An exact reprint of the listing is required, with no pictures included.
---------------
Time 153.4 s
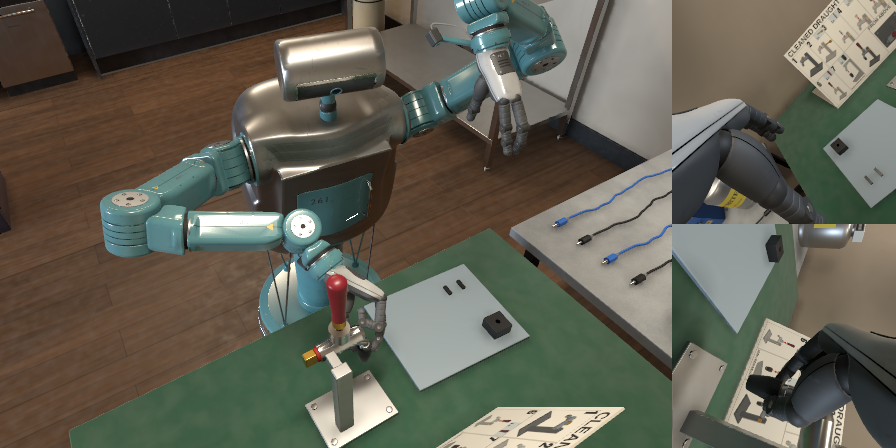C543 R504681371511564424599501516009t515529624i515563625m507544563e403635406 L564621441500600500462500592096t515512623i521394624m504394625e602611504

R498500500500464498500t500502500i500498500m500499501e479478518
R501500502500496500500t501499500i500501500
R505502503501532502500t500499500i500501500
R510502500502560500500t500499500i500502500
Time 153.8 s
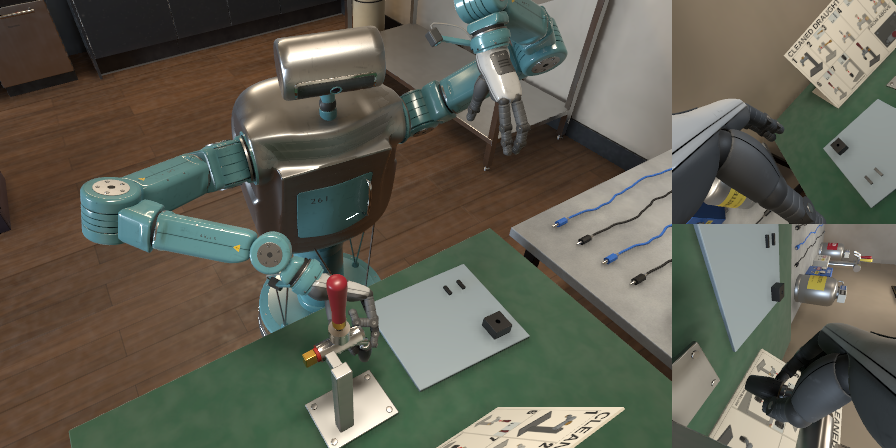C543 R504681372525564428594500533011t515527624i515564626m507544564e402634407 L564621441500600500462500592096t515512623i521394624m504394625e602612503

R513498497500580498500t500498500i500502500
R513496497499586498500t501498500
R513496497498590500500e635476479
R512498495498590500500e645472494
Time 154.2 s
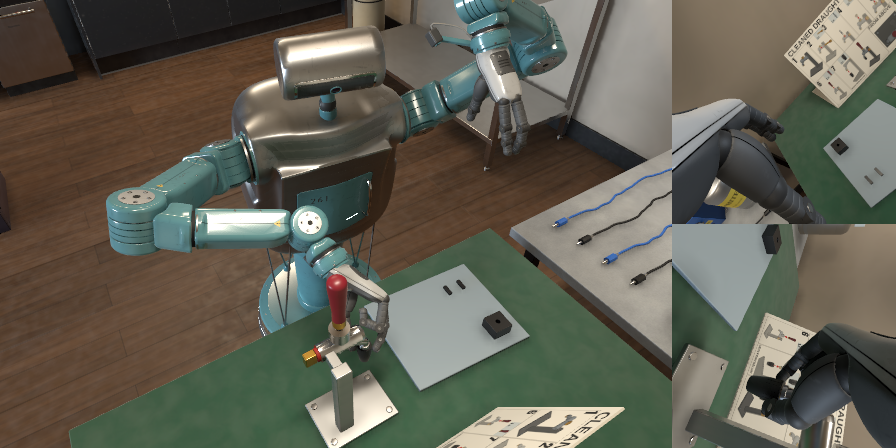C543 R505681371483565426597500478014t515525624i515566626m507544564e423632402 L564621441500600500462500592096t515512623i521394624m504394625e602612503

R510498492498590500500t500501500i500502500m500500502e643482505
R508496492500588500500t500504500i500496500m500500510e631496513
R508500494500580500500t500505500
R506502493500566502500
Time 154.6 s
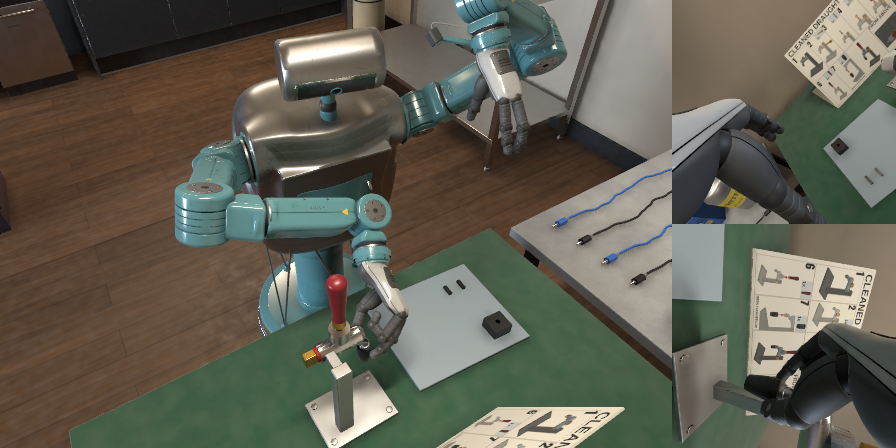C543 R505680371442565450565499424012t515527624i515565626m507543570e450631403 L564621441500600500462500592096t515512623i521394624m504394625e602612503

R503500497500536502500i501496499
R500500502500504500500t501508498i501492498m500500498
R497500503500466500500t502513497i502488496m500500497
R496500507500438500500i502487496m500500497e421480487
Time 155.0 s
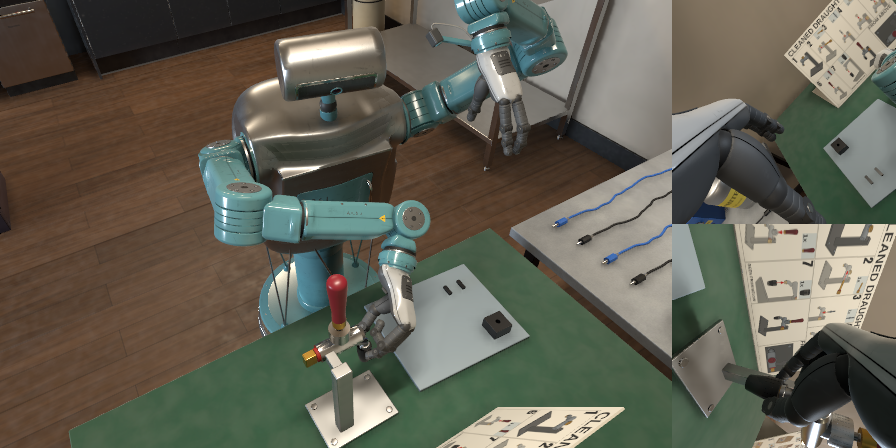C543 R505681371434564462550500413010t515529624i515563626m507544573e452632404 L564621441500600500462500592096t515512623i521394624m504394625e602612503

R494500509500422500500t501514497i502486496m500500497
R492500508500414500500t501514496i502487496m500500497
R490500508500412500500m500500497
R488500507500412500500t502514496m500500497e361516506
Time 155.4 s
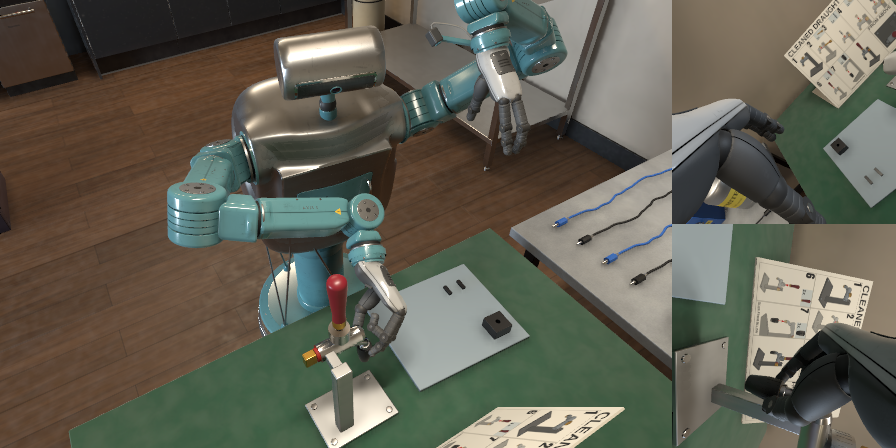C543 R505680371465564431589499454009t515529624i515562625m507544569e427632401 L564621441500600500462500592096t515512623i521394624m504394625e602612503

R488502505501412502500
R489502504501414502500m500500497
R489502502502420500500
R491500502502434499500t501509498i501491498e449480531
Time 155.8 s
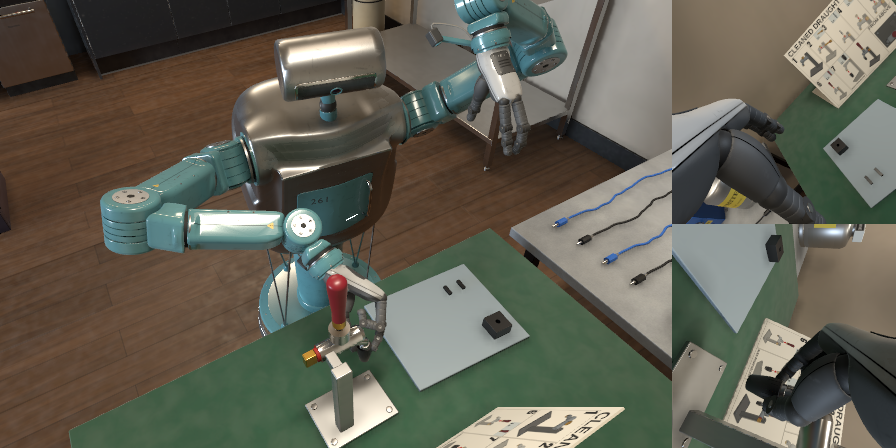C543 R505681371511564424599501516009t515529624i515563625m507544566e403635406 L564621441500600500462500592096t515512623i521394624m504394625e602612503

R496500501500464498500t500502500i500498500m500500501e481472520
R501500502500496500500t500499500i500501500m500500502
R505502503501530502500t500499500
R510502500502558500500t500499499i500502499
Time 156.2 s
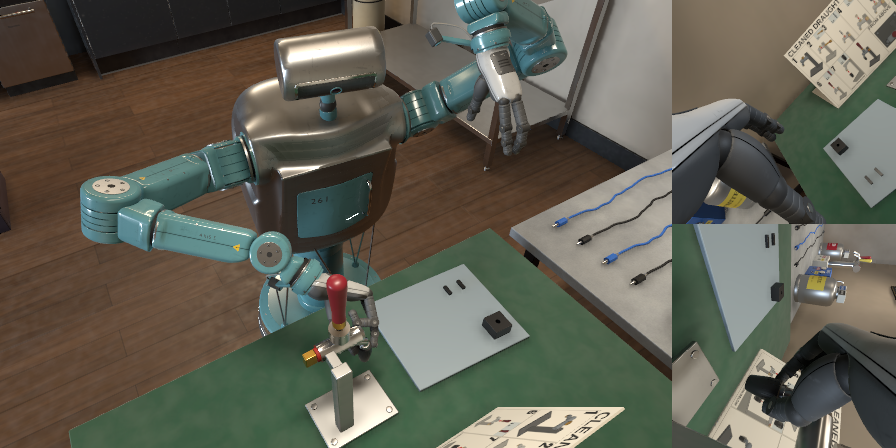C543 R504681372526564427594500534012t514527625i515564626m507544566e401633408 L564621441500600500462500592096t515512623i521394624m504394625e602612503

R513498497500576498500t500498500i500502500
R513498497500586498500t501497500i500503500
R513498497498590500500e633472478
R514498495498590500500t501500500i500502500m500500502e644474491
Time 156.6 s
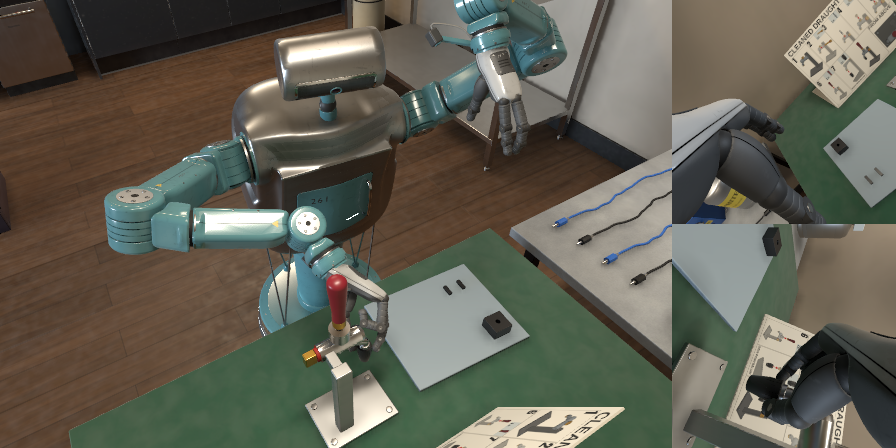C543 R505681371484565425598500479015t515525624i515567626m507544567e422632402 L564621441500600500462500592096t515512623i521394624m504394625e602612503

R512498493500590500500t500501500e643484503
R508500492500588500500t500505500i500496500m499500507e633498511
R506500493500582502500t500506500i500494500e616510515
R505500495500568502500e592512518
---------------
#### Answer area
Time 153.4 s
C543 R504681371511564424599501516009t515529624i515563625m507544563e403635406 L564621441500600500462500592096t515512623i521394624m504394625e602611504

R498500500500464498500t500502500i500498500m500499501e479478518
R501500502500496500500t501499500i500501500
R505502503501532502500t500499500i500501500
R510502500502560500500t500499500i500502500
Time 153.8 s
C543 R504681372525564428594500533011t515527624i515564626m507544564e402634407 L564621441500600500462500592096t515512623i521394624m504394625e602612503

R513498497500580498500t500498500i500502500
R513496497499586498500t501498500
R513496497498590500500e635476479
R512498495498590500500e645472494
Time 154.2 s
C543 R505681371483565426597500478014t515525624i515566626m507544564e423632402 L564621441500600500462500592096t515512623i521394624m504394625e602612503

R510498492498590500500t500501500i500502500m500500502e643482505
R508496492500588500500t500504500i500496500m500500510e631496513
R508500494500580500500t500505500
R506502493500566502500
Time 154.6 s
C543 R505680371442565450565499424012t515527624i515565626m507543570e450631403 L564621441500600500462500592096t515512623i521394624m504394625e602612503

R503500497500536502500i501496499
R500500502500504500500t501508498i501492498m500500498
R497500503500466500500t502513497i502488496m500500497
R496500507500438500500i502487496m500500497e421480487
Time 155.0 s
C543 R505681371434564462550500413010t515529624i515563626m507544573e452632404 L564621441500600500462500592096t515512623i521394624m504394625e602612503

R494500509500422500500t501514497i502486496m500500497
R492500508500414500500t501514496i502487496m500500497
R490500508500412500500m500500497
R488500507500412500500t502514496m500500497e361516506
Time 155.4 s
C543 R505680371465564431589499454009t515529624i515562625m507544569e427632401 L564621441500600500462500592096t515512623i521394624m504394625e602612503

R488502505501412502500
R489502504501414502500m500500497
R489502502502420500500
R491500502502434499500t501509498i501491498e449480531
Time 155.8 s
C543 R505681371511564424599501516009t515529624i515563625m507544566e403635406 L564621441500600500462500592096t515512623i521394624m504394625e602612503

R496500501500464498500t500502500i500498500m500500501e481472520
R501500502500496500500t500499500i500501500m500500502
R505502503501530502500t500499500
R510502500502558500500t500499499i500502499
Time 156.2 s
C543 R504681372526564427594500534012t514527625i515564626m507544566e401633408 L564621441500600500462500592096t515512623i521394624m504394625e602612503

R513498497500576498500t500498500i500502500
R513498497500586498500t501497500i500503500
R513498497498590500500e633472478
R514498495498590500500t501500500i500502500m500500502e644474491
Time 156.6 s
C543 R505681371484565425598500479015t515525624i515567626m507544567e422632402 L564621441500600500462500592096t515512623i521394624m504394625e602612503

R512498493500590500500t500501500e643484503
R508500492500588500500t500505500i500496500m499500507e633498511
R506500493500582502500t500506500i500494500e616510515
R505500495500568502500e592512518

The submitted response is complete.